Closing out the 2018/2019 season for the Glorya Kaufman Presents Dance at The Music Center, the LA Phil has returned to the Dorothy Chandler Pavilion after moving their residency to The Music Center’s Walt Disney Concert Hall over fifteen years ago. Joining them is a disarray of multi-disciplinary British visionaries in the art world. Wayne McGregor choreographs numerous compositions from Thomas Adès, with the mesmerizing designs by artist Tacita Dean as foregrounding backdrop for the night’s world premieres in music and dance.
The two-night historical event began with the west coast premiere of Outlier, McGregor’s choreographed interpretation of Adès’ violin concerto Concentric Paths, helmed by violinist Leila Josefowicz. McGregor’s ekphrastic inspirations call abstract and minimalist art to command the presentation, creating more of a conversation with the dancers and set, further dictating the mood that pours out from the LA Phil in the pit below.
Amplifying the affair, Ben Cullen Williams masters the video installations critical to the execution of the evening’s showings. In Outlier, he utilizes minimal elements, incorporating shapes such as circles to form depths of rings, and later softened shades projected with a neutral color palette, implemented on the dancers from costume designer Moritz Junge. Lines and forms cleanly intersplice on stage, arms pointed straight, bodies stand pencil-like. It’s no surprise that the three movements are titled, “Rings,” “Paths,” and “Rounds,” respectively.
Living Archive: An AI Performance Experiment, a dizzying undertaking by McGregor, utilizes technology through his partnership with Paris’ Google Arts & Culture Lab. A choreographic tool that studies countless footage of McGregor’s dance archive, the machine produces entirely new choreography with the stamp of McGregor’s inflection synonymous with his career. Set to Adès piano concerto In Seven Days with Kirill Gerstein commanding on the piano, Living Archive matches components of uneasy wavering with climactic, unsettling synchronicity from the piano and percussion.
The dancers with Company Wayne McGregor seem equally eager in translating this synthetic foray from the mind of McGregor. Dancers Joshua Barwick, Jordan James Bridge, and Rebecca Bassett-Graham are exemplary in the distinction of power that is evoked in the performance’s interplay. The movements at times are erratic, yet flowy.

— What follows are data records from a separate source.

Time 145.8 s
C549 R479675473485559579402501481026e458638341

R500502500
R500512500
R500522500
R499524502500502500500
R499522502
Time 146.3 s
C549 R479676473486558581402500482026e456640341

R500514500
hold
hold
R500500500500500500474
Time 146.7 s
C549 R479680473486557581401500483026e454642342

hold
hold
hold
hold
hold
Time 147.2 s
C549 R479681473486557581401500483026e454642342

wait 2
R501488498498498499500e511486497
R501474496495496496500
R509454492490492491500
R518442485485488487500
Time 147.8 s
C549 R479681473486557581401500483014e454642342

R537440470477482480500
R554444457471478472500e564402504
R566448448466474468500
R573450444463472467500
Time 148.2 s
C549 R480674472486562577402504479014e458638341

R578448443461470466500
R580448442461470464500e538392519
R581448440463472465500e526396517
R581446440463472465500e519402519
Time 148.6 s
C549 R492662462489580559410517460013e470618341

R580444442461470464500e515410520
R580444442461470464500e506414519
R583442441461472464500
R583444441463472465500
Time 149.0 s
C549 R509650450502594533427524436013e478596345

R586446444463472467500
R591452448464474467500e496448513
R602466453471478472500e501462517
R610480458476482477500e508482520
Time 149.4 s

As the music expels form but plays with traditional elements, so too the dancers mimic the style. Hands form into blades, then fists, in response to the darkness transpiring with sudden gasps of resolution.
At times their limbs dazzle, other times bewilder as if weapons, sharp, cold. The movements appear involuntary, but remain consistently aware of the struggle of lightness and weight, flirtation and depth, classical iterations with contemporary punctuations. The hands flutter, sporadically weightless, then drop as the legs take over, in motion and muted pattering of pedal tones. The intent appears chaotic, but is decorated with dancers almost as bystanders, with an unwavering stance observing the main action in the forefront. McGregor’s pride was evident, as he threw his dancers forward for further bows at the close of their performance.
Adès additionally premiered his newest composition The Dante Project Part I [Inferno], commissioned as part of the collaboration between The Music Center, The Royal Ballet, and the LA Phi. An astounding vision to see the creator of his works so fluently translate his audial vision to the LA Phil, from there to the performances on stage, and from there to the audience. Inferno is just the start, with the complete performance of all three acts to come in London at The Royal Opera House in May 2020.
Adès and McGregor’s translation of Dante’s Divine Comedy finds a new setting, with Tacita Dean’s transforming black costumes like blackboard erasers, slowly filling with white in varying areas of the body depending on where the dancers fall on the stage. Their ominous formations mix with the delicacy of the harps and strings, a playful yet sinful diaspora to the mountainous backdrop drawn by Tacita Dean. They crawl, dispersing, rove in pirouettes and collapse. The music rises and falls, calls and responds. All as Edward Watson and Gary Avis look on in their portrayals as Dante and Virgil.
A stand out of the night was Calvin Richardson, whose controlled, energetic movements had the audience wide-eyed though his interjection brief. Equally as expounding was Beatriz Stiz-Brunell, whose serpent-like affectations create an impression alluring and flirtatious and yet horrifying. A microcosm of emotion and movement emblematic of the choreography throughout Inferno.
At the close of the night, the entire audience stood in animated awe, the Royal Ballet dancers gleaming in their varied chalked pattering on stage. McGregor and Adès together beamed at their respective triumphs, with everyone else in collaboration featured as well.
Tonight is the second and last night of Ades & McGregor: A Dance Collaboration.